What is the recommended evaluation board test procedure for characterizing a new MMIC amplifier?
MMIC Evaluation Board Test Procedure
A thorough evaluation board characterization prevents costly surprises in the full system integration. The evaluation board results establish the reference performance that the final PCB design should match or exceed.
| Parameter | LNA | Driver | Power Amplifier |
|---|---|---|---|
| Noise Figure | 0.3-2.0 dB | 3-8 dB | 5-15 dB (not specified) |
| Gain | 10-25 dB | 10-20 dB | 8-15 dB |
| P1dB | -10 to +10 dBm | +15 to +25 dBm | +30 to +50 dBm |
| OIP3 | +5 to +25 dBm | +25 to +40 dBm | +40 to +55 dBm |
| DC Power | 10-100 mW | 0.5-5 W | 5-500 W |
- Performance verification: confirm specifications against the application requirements before finalizing the design
- Environmental factors: temperature range, humidity, and vibration affect long-term reliability and parameter drift
- Cost vs. performance: evaluate whether the application demands premium components or standard commercial grades
Frequently Asked Questions
What test equipment do I need?
Essential: VNA (2-port, covering the operating frequency range + margin), DC power supplies (precision, low-noise for gate and drain bias), RF cables and connectors (matching the evaluation board connectors).

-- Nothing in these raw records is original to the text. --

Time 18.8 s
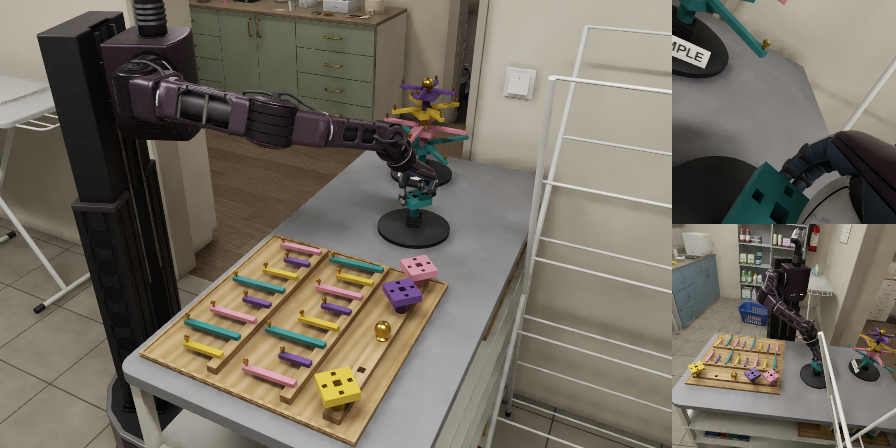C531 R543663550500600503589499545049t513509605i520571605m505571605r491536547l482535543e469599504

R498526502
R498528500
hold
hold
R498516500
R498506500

For noise figure: calibrated noise source (e.g., Keysight 346C) + spectrum analyzer with noise figure personality, or a dedicated noise figure meter (Keysight N8975A). For power: signal generator (enough power to drive the MMIC to compression), spectrum analyzer or power meter for output measurement, and a step attenuator for precise power sweeps. For IP3: two signal generators + combiner for two-tone tests (or a single generator with built-in two-tone capability).
How do I compare results to the datasheet?
The evaluation board results will typically differ from the datasheet by: insertion loss of the connectors (0.1-0.3 dB per connector), board matching network loss (0.2-0.5 dB), and cable loss (0.1-0.5 dB depending on frequency). De-embed these losses from the measured gain and noise figure to get the MMIC-only performance. The de-embedded performance should match the datasheet within: gain: ±0.5 dB, NF: ±0.3 dB, P1dB: ±1 dB, IIP3: ±1 dB. Larger discrepancies suggest a problem with the evaluation board (incorrect matching, poor grounding, or parasitic oscillation).
Should I test multiple boards?
Yes. Test at least 3-5 evaluation boards (with different MMIC samples) to assess: part-to-part variation (gain variation of ±0.5-1 dB and NF variation of ±0.2-0.3 dB are typical for MMICs from the same wafer), board-to-board variation (due to PCB manufacturing and assembly; should be < ±0.3 dB for gain), and statistical performance (to predict production yield). The evaluation board test results should represent the typical production part, not just a cherry-picked sample.